Che esistano verità e eternità è domanda che l’uomo si fa da millenni, in Oriente e in Occidente, dal Siddharta Gautama (cioè il Buddha, l’Illuminato) a Platone e Aristotele, da Shankara a Plotino, a Origene, a Severino Boezio, a sant’Anselmo d’Aosta o di Canterbury, e soprattutto a sant’Agostino, con la sua nozione sul tempo che sembra pre-dire Einstein (cf. Confessiones, libro XI). Nel nostro tempo, prima Nietzsche e Henri Bergson, e poi più recentemente Emanuele Severino e Gustavo Bontadini, suo maestro, hanno pensato a lungo a questi concetti, e scritto. E anche il mio amico e docente di metafisica il domenicano padre Barzaghi. E io pure.

Che significa?

Probabilmente che i due concetti sono talmente universali e importanti da coinvolgere da tanto tempo le persone pensose in ogni ambiente e cultura.

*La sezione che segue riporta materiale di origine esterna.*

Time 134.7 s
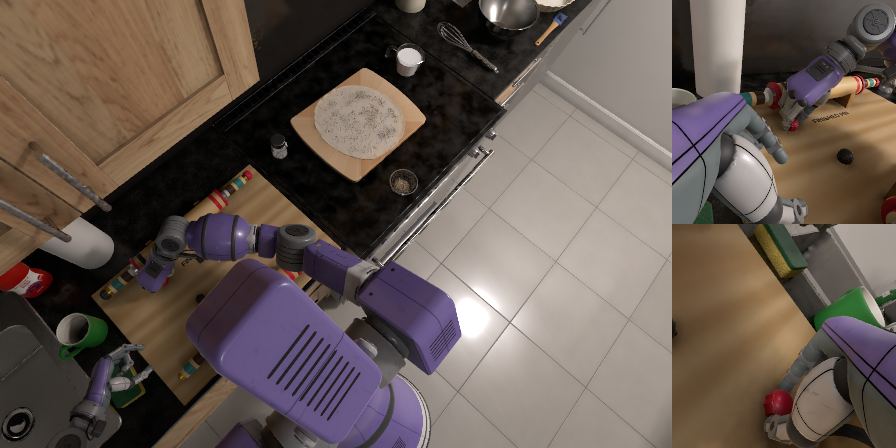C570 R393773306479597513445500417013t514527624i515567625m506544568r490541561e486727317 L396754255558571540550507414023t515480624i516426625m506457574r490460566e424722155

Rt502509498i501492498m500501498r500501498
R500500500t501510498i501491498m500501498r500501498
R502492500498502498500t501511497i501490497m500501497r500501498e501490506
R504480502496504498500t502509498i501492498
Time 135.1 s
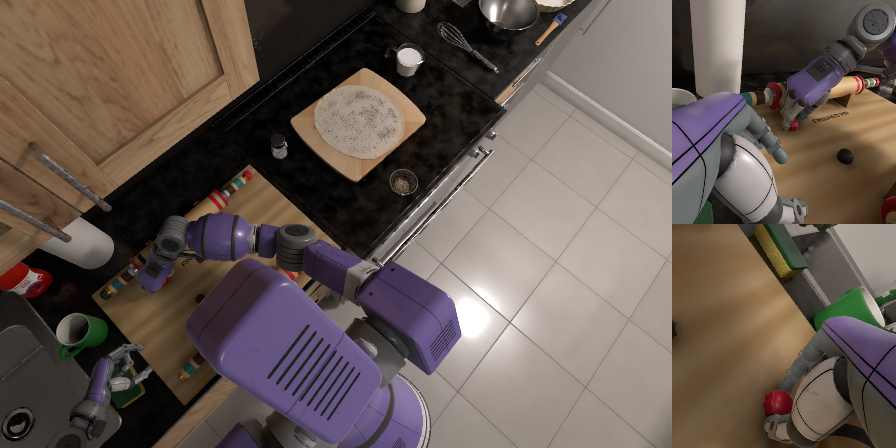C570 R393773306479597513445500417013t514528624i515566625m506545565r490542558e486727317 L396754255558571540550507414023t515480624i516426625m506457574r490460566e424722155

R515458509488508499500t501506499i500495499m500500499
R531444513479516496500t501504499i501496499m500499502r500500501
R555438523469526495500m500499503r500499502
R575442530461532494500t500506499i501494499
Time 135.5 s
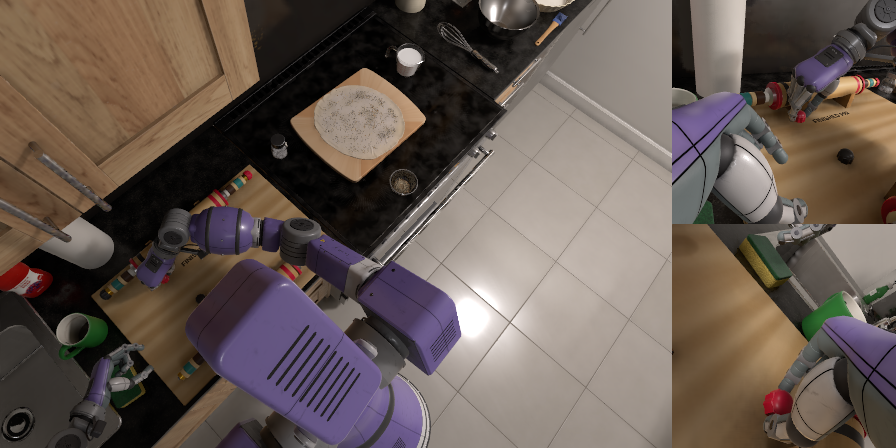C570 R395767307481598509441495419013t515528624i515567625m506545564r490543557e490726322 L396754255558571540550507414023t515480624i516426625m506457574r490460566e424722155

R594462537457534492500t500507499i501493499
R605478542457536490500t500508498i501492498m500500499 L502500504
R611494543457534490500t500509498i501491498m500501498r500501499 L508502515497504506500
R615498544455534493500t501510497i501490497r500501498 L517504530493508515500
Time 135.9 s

La verità talvolta viene declinata al plurale, oppure viene intesa in senso molto relativistico, e non precisamente in-relazione, cosa molto diversa. Il mio amico filosofo Stefano Zampieri ha coniato il bellissimo sintagma “verità locali”, pur non essendo assolutamente un relativista, ma un pensatore cosciente che tutto-e-ogni-cosa–è-in-relazionecon-tutto-e-ogni-cosa. I relativisti, specialmente quelli dediti alla ricerca gnoseologica ritengono che A possa tranquillamente e immediatamente essere sostituita da B, senza alcun rispetto per il principio di identità e di non contraddizione. E questo non funziona, come vedremo nel successivo post che dedicherò a Wittgenstein. Noi umani dobbiamo avere l’umiltà di rispettare le convenzioni linguistiche e i nomi-che-diamo-alle-cose, non violare questo patto sacro per ragioni ideologiche, come accade di questi tempi quando si vuol talora chiamare le cose con nomi impropri, come chi insiste a definire “matrimonio” una legittimissima “unione civile”. Si può dire che non è vero che un matrimonio coincide con un’unione civile, poiché matrimonio significa etimologicamente “ufficio della madre”, e non sempre nelle unioni civili vi è una madre. O no? Ecco come si trova la verità, che possiede una sua inconfutabile eternità, o perennità, se vogliamo dire in un altro modo.

Che la caratteristica di verità di ogni ente presupponga la sua eternità va però mostrato, per quanto possibile. Prima però occorre fondare in qualche modo l’eternità degli enti-che-sono o, come preferisce chiamarli Severino, a differenza di Aristotele e Tommaso d’Aquino, “essenti”. Proviamo così, senza scomodare ragionamenti troppo astrusi, visto che si tratta di metafisica.

Se immaginiamo di metterci “dal punto di vista di Dio”, possiamo ipotizzare di sospendere la credibilità di ogni realtà transeunte secondo il “prima e il poi” di aristotelica memoria, e di proporre una sorta di sguardo dal “nunc aeternum” (un ora eterno) sulle cose e sul mondo, di modo che la realtà appaia come un continuum senza inizio né fine o, come si dice nel linguaggio classico “(aeternitas) est tota simul et perfecta possessio“, significando un contemporaneo essere di tutte le cose per sempre, perfettamente, completamente.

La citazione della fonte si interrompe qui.